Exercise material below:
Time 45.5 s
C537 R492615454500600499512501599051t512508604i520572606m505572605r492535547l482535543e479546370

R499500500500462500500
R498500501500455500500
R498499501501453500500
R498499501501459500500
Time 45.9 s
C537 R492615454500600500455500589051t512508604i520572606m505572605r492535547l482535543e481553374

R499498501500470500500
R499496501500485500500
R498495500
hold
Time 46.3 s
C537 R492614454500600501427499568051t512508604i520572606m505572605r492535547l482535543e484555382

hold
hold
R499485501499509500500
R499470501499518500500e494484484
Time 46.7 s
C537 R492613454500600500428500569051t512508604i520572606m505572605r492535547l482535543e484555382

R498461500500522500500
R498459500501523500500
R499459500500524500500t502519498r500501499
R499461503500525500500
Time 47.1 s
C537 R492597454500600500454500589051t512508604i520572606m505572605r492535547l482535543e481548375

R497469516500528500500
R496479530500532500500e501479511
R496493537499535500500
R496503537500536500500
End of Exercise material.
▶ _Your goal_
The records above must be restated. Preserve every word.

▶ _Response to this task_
Time 45.5 s
C537 R492615454500600499512501599051t512508604i520572606m505572605r492535547l482535543e479546370

R499500500500462500500
R498500501500455500500
R498499501501453500500
R498499501501459500500
Time 45.9 s
C537 R492615454500600500455500589051t512508604i520572606m505572605r492535547l482535543e481553374

R499498501500470500500
R499496501500485500500
R498495500
hold
Time 46.3 s
C537 R492614454500600501427499568051t512508604i520572606m505572605r492535547l482535543e484555382

hold
hold
R499485501499509500500
R499470501499518500500e494484484
Time 46.7 s
C537 R492613454500600500428500569051t512508604i520572606m505572605r492535547l482535543e484555382

R498461500500522500500
R498459500501523500500
R499459500500524500500t502519498r500501499
R499461503500525500500
Time 47.1 s
C537 R492597454500600500454500589051t512508604i520572606m505572605r492535547l482535543e481548375

R497469516500528500500
R496479530500532500500e501479511
R496493537499535500500
R496503537500536500500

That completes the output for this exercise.